Spero che questo topic sia preso con lo spirito giusto e non si trasformi nell'ennesima rissa pro e contro lotitiani.
Che la Lazio necessiti di nuova linfa, quale un nuovo socio ed un aumento di capitale (visto che Lotito non ha intenzione di andarsene) siamo tutti d'accordo. Io per lavoro incontro importanti dirigenti di impresa (grande i impresa) tutti i giorni ed in Italia, in questo momento in nessun settore nessuno vede prospettive che garantiscano il ritorno in importanti investimenti. La filosofia un po' dovunque è facciamo con ciò che abbiamo ed investiamo sulle idee (in mancanza d'altro....).
Ma venendo alla nostra amata, in questi giorni depurato dalle incazzature e dagli scioperi (a cui più o meno volontariamente sto in parte partecipando anche io), stavo riflettendo sulla Lazio attuale e futura, paragonandola ai cugini che un anno fa navigavano più o meno nelle stesse acque. La squadra di quest'anno è chiaramente toppata da una parte ma ha dall'altra alcune importanti eccellenze.
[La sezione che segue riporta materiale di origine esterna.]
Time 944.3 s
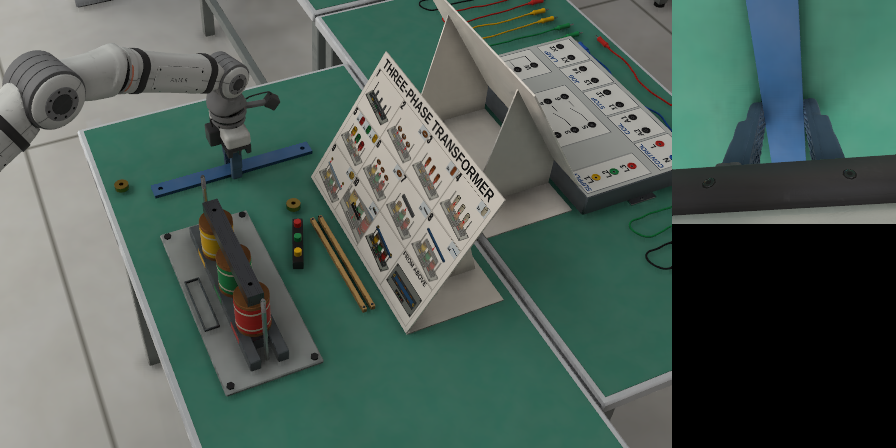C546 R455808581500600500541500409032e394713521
Il vero difetto della Lazio di quest'anno (come la roma dello scorso anno) è che in alcuni ruoli abbiamo giocatori secondo me di altissimo livello (le nostre ali Keita e Candreva le hanno in pochi in europa per fare un esempio), in altri siamo vergognosamente totalmente scoperti (non abbiamo uno che sia uno attacante centrale vice Klose), in difesa a livello di centrali siamo allo zero assoluto.
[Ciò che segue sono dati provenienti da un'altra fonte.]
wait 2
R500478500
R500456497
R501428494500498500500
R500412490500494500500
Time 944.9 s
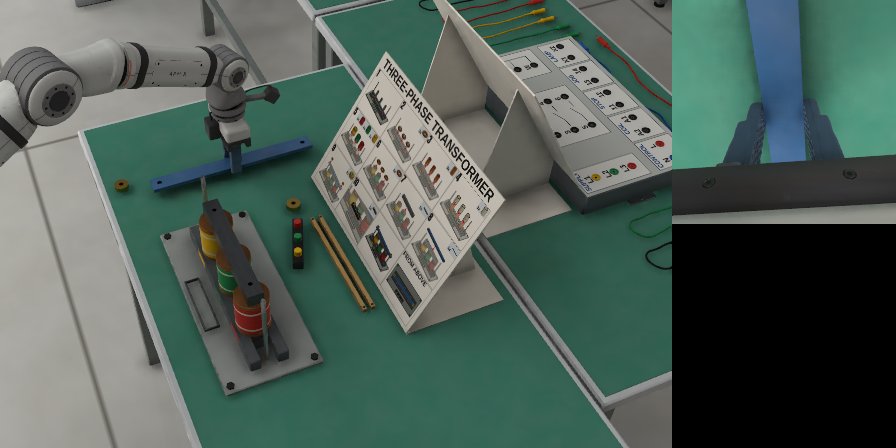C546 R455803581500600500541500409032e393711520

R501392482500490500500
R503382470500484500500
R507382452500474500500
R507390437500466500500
Prendendo l'esempio dei cugini la bella squadra costruita quest'anno nasce da cessioni eccellenti (su alcune ecellenze lasciamo stare) che sono andate a colmare le voragini che avevano.
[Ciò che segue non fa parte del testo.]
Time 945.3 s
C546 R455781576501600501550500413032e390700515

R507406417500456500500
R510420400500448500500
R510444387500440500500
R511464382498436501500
Un difensore forte veramente fa cambiare la difesa facendo di ventare forti anche i suoi compagni di reparto. Costacurta senza Baresi non giocava neanche in A (sto esagerando) ed il Castan dello scorso anno non era così distante dai nostri Ciani e Novaretti.
Cedendo giocatori importanti (per me Lulic lo è) ma non insispensabili ( sul centrosinistra Biglia ha dimostrato di essere un grande giocatore e Cataldi un suo ottimo sostituto), e comprandone due-tre che facciano la differenza (un centrale di difesa forte forte ed un terzino destro forte), ed un centrocampista di tanta tanta corsa potrebbe chissa' forse nascere un qualcosa di importante.